8.A few years ago a New York district judge ruled in a copyright infringement lawsuit against the popular file-sharing website LimeWire and in favor of the 13 major record companies that had brought the lawsuit. The record companies, including Sony, Virgin, and Warner Brothers, had alleged that the file-sharing service encourages users to make illegal copies of copyrighted material. Allowing Internet users to obtain music for free limits the record companies’ right to give access to their music only to those who have paid for it. In other words, it limits the record companies’ property rights.
- a. If everyone obtained music and video content for free from websites such as LimeWire, instead of paying the record companies, what would happen to the record companies’ producer surplus from music sales? What are the implications for record companies’ incentive to produce music content in the future?
- b. If the record companies had lost the lawsuit and music could be freely downloaded from the Internet, what do you think would happen to mutually beneficial transactions (the producing and buying of music) in the future?
9.EAuction and EMarketplace are two competing Internet auction sites, where buyers and sellers transact goods. Each auction site earns money by charging sellers for listing their goods.

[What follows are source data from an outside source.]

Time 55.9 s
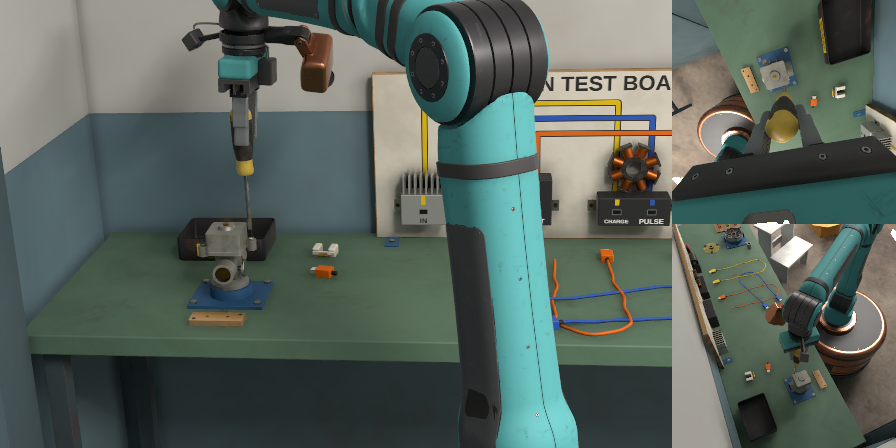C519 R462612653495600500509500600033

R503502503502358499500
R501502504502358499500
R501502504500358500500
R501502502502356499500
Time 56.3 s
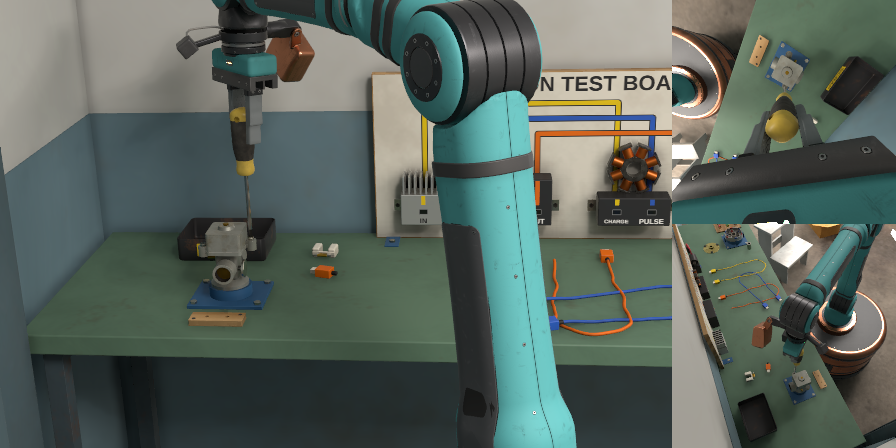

Over time, because EAuction provides much better technical service than its rival, EMarketplace, buyers and sellers come to prefer EAuction. Eventually, EMarketplace closes down, leaving EAuction as the sole provider of this service (it becomes a monopolist). EAuction also owns a site that handles payments over the Internet, called PayForIt. It is competing with another Internet payment site, called PayBuddy. EAuction has now stipulated that any transaction on its auction site must use PayForIt, rather than PayBuddy, for the payment. What is the impact on market efficiency, producer surplus, and consumer surplus from EAuction’s position in the market as the only provider of the service?